"Baba sen gittiğinden beri seninle konuşmayı hiç kesmedim. Gönlümce dualarda buldum seni. Çünkü, buna ihtiyacım vardı. Sadece benim değil kardeşlerimin annemin ve seni seven herkesin. Seninle yüreğimizin hep bir köşesinde paylaşmak istediklerimiz oldu.
Sen zaten biliyorsun ama ben sana yine de anlatmak ihtiyacı duyuyorum.
"Biliyorum yine kelimeler yetmeyecek ama olsun. Hep mutlu olduğunda alın çizgilerinin genişlediğini hatırlıyorum. Yine öyle olsun mu baba? Mesela çıkayım gideyim Urum eline diyelim mi yeniden? Ya Dağlar dağlar… Galiba bunlardan en çok Aliş’imin Kaşları Kare şarkısını severdin.

"Şimdi o şarkıları dinlerken içim burkuluyor baba; sen gittikten sonra en çok istediğin şeyi düşündüm, ne olabilir diye. Açıklayınca belki güleceksin, sana bunu kulağına eğilip sır gibi söylemek isterdim. Dış kapının önüne gelişigüzel çıkartılmış minik ayakkabılar artıyor baba. Hani sen hep kapımızın kapanmamasını isterdin. Yani büyük torunun anne oluyor baba.
"Torunlarından ikisi artık üniversite okuyor; erkek olan ara sıra saçlarını uzatıyormuş, kızma kızma baba ona çok yakışıyor. Kız olansa yaptığı esprilerle bizi gülmekten kırıyor. Onun küçüğüne gelince, o ondan daha üstün bizi güldürmekte. Ayrıca üniversiteye hazırlanıyor.
"Salon beyefendisi olan torunun her zamanki gibi kibar ve ağırbaşlı. Gerçekten yeğenlerimi çok övmüyorum. Gelelim senin adını taşıyan torununa, çok neşeli, şimdiki hayallerini ileriye taşıyacak kadar zeki.
"Dedim ya kelimeler düşünceler eksik kalacak sana anlatmak istediklerime... Yalnız benim için güzel olan tek şey seni minnetle dualarla ana bilmek baba...” (Kızın: Fatma Okur)
Fatma Okur Kimdir? 1967 yılında, Yozgat’ın Sarıkaya ilçesine bağlı Burunkışla köyünde doğdu. Bebeklik döneminde geçirdiği ateşli bir hastalık nedeniyle yürüme güçlüğü yaşamış; bu da okula gitmesini geciktirmiştir.

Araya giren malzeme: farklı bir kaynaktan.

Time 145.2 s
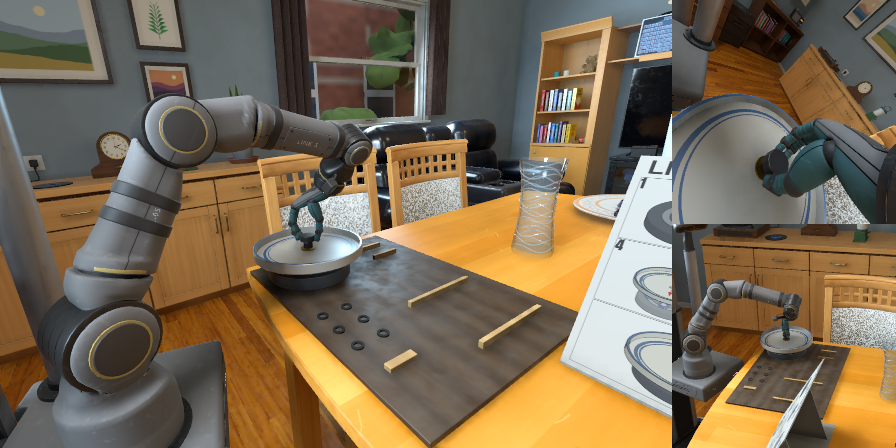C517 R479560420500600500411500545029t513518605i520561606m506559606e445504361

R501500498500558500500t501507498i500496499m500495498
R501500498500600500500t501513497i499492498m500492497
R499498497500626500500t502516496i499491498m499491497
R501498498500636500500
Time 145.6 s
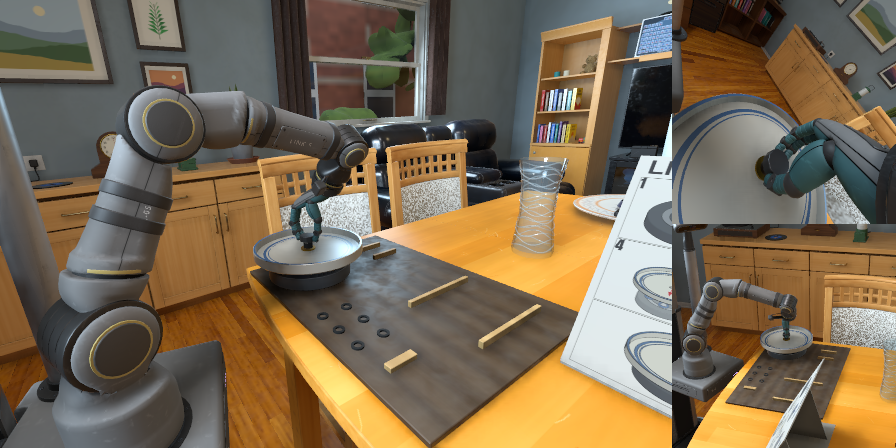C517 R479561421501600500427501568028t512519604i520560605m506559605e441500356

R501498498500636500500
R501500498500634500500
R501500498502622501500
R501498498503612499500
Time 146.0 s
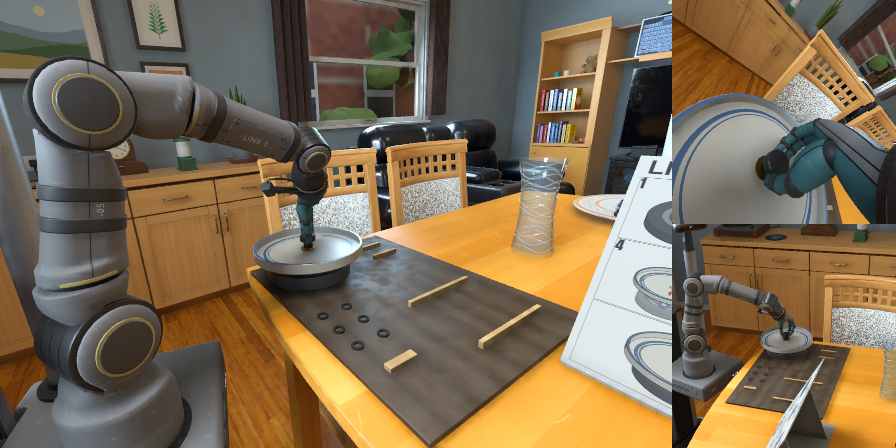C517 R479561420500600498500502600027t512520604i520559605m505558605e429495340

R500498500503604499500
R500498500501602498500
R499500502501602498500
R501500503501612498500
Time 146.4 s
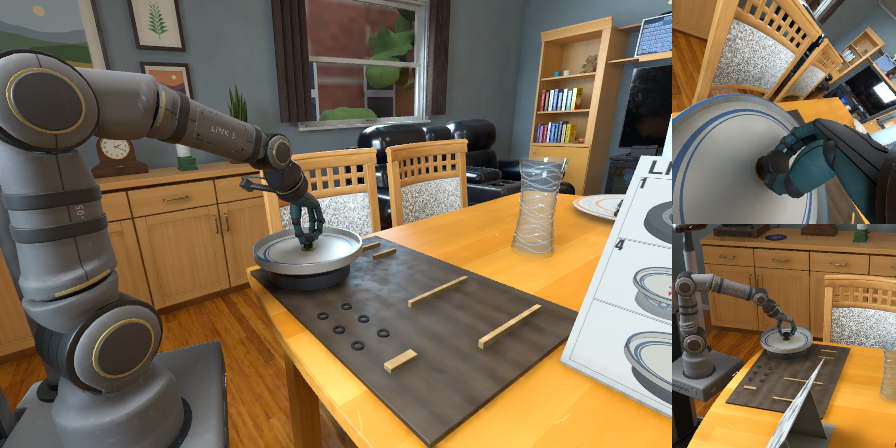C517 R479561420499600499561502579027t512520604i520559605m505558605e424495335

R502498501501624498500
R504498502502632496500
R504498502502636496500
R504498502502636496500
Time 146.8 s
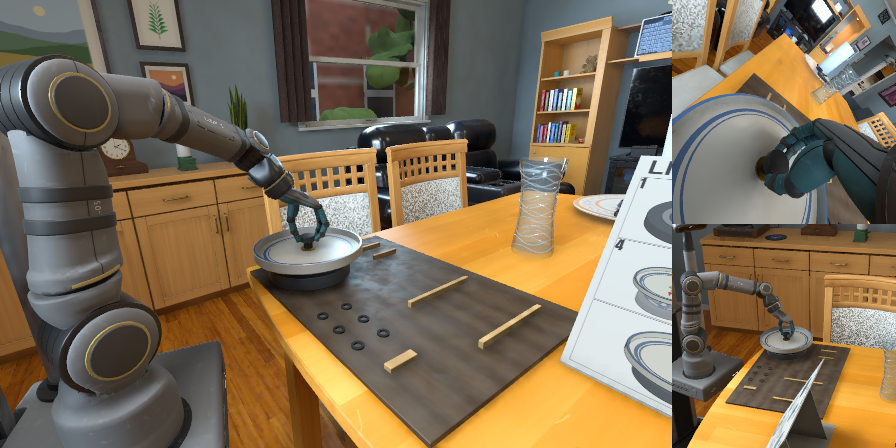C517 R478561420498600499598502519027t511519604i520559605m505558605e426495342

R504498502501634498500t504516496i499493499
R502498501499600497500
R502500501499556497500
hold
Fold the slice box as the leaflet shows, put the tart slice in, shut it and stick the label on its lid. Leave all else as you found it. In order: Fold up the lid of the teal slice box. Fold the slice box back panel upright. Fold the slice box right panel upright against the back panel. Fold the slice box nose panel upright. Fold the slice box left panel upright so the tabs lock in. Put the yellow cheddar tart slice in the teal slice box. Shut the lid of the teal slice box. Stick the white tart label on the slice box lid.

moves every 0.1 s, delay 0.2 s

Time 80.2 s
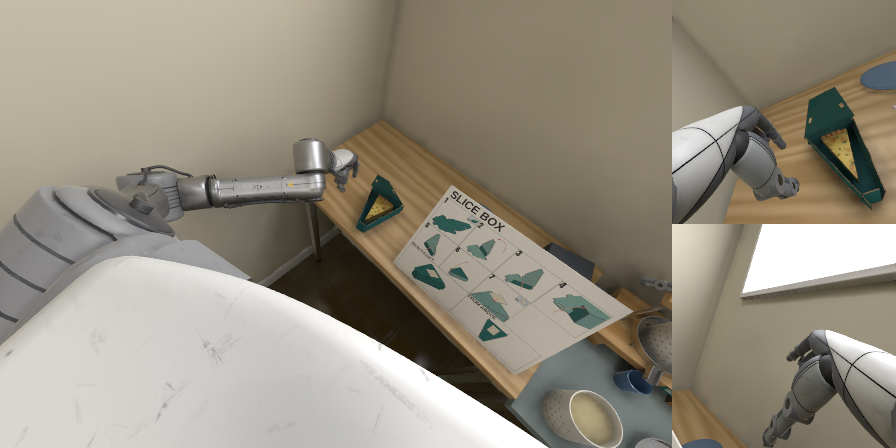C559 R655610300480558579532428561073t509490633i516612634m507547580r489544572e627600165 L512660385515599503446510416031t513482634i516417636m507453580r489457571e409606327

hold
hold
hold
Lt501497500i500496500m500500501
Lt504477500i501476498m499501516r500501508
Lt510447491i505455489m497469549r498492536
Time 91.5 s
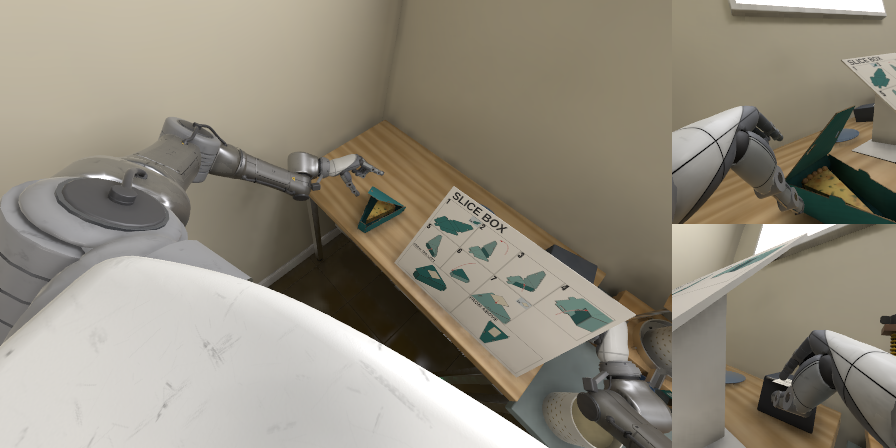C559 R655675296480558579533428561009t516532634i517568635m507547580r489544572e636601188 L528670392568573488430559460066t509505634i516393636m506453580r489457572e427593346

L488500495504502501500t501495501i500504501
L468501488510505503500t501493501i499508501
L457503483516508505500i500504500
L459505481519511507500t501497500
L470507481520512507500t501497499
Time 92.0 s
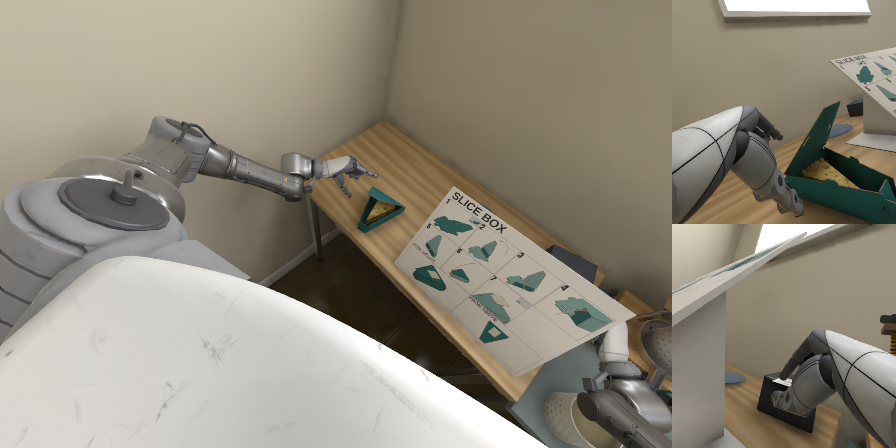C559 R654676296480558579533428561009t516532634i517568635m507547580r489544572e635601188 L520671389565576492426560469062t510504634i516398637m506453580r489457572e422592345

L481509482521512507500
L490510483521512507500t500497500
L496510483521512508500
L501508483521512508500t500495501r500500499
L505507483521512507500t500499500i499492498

Burunkışla köyünde geçirdiği çocukluk ve gençlik yılları, onun yazarlığında yöresel yaşamı, köy yaşamını, Taşralı insanları doğal bir dili kullanarak eserlerine yansıtmasını sağlamıştır.

İlk Romanı: “Ayrık Otu”, 1999 yılında yayımlanmıştır. Bu eserinde köy yaşamını, köy insanlarının sorunlarını, doğal yapısını ve yöresel konuşma üslubunu kullanarak anlatmıştır.
Yazar Fatma Okur'un eserlerinde yöresel ağzı, doğal konuşma dilini kullanması dikkat çeker. Hikâyeleri, karakterler ve ortamı daha gerçekçi ve inandırıcı kılma amaçlı bu yaklaşımı edebiyat çevrelerinde beğeniyle karşılanmaktadır.